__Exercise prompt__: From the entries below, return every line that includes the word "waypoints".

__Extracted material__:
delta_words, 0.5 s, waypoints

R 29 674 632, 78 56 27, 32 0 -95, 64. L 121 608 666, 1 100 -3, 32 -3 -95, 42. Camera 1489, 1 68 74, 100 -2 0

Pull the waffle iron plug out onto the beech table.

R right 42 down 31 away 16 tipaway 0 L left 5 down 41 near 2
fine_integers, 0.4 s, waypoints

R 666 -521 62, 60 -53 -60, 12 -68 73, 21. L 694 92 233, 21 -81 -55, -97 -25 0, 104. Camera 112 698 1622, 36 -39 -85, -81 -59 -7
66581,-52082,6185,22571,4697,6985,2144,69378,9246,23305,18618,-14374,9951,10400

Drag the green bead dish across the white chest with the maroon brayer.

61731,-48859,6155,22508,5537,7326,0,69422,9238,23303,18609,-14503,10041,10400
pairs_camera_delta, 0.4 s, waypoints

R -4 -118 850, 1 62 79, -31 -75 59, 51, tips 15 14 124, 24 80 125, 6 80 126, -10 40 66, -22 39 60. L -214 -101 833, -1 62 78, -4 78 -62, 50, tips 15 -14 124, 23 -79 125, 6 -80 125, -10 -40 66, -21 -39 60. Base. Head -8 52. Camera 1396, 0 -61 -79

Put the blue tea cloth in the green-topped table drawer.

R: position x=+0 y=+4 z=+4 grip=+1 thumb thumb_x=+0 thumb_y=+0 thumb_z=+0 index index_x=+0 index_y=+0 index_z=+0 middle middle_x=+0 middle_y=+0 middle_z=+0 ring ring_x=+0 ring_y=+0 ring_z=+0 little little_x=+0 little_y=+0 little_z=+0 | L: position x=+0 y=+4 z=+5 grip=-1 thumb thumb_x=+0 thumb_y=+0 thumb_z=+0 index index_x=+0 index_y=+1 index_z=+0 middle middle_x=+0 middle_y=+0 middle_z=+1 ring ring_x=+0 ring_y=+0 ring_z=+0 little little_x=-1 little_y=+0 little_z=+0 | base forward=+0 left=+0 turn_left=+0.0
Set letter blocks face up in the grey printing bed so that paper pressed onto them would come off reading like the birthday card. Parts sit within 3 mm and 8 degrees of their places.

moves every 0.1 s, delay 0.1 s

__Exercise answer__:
delta_words, 0.5 s, waypoints
fine_integers, 0.4 s, waypoints
pairs_camera_delta, 0.4 s, waypoints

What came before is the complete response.